I really do hope that the message sent out by the selection of Sourav Ganguly is to the player himself rather than those around him. That would be sad, though it wouldn’t be the first sad thing to have happened in recent times.
Apart from an outstanding past, one that grows more distant by the week, the selectors didn’t have much to assess Ganguly with. He did the right thing by opting to play in England, rather than sit out as he was so terribly ill-advised to do in the past, but, by not scoring too many runs, you would have thought he had closed his chances of playing for India in the immediate future.
Quite honestly, I do not know how this selection changes that too much. When you pick 30 players, and India simply had to pick thirty like the rest of the world had to, you effectively carry out a census of India’s cricketers. And so, it is often whom you don’t pick that carries more importance. The more critical job is short-listing this set of 30 to the required 14. That would be a selection, a decision, this is merely gathering of data.
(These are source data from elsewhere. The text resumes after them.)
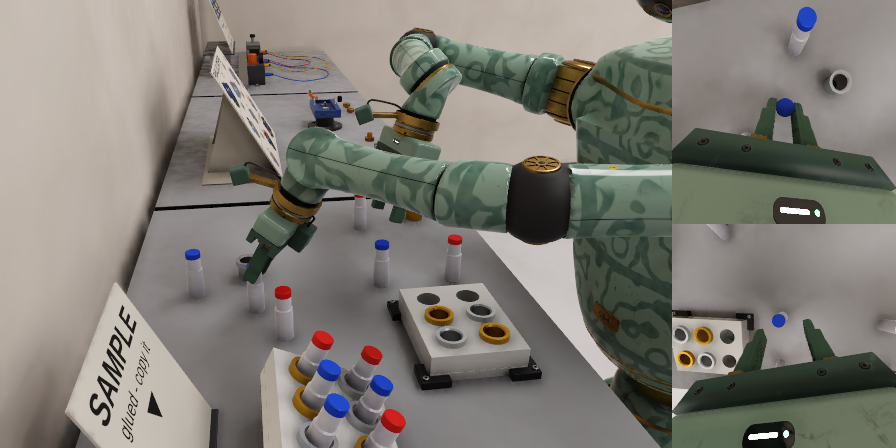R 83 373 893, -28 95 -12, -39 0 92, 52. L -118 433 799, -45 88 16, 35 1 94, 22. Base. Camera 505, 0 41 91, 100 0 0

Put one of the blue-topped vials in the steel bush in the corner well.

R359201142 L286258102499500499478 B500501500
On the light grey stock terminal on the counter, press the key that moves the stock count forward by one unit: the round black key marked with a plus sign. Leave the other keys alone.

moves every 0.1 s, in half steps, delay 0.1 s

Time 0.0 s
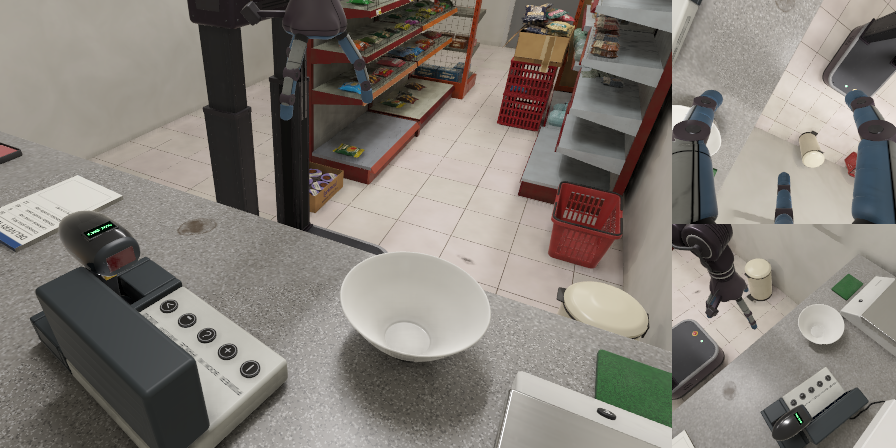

However, by making strange noises about picking only 22, and by sending covert messages to the media, the administration has ensured that conspiracy theories will stay alive and will use up more productive time than is necessary. Conspiracy theories are for those who seek to divert the truth, they are the sustenance of the weak, and they are more at home in politics than in sport. Hah, you might say, what is the difference and to my eternal, and growing, sadness, I have no answer.
... contd.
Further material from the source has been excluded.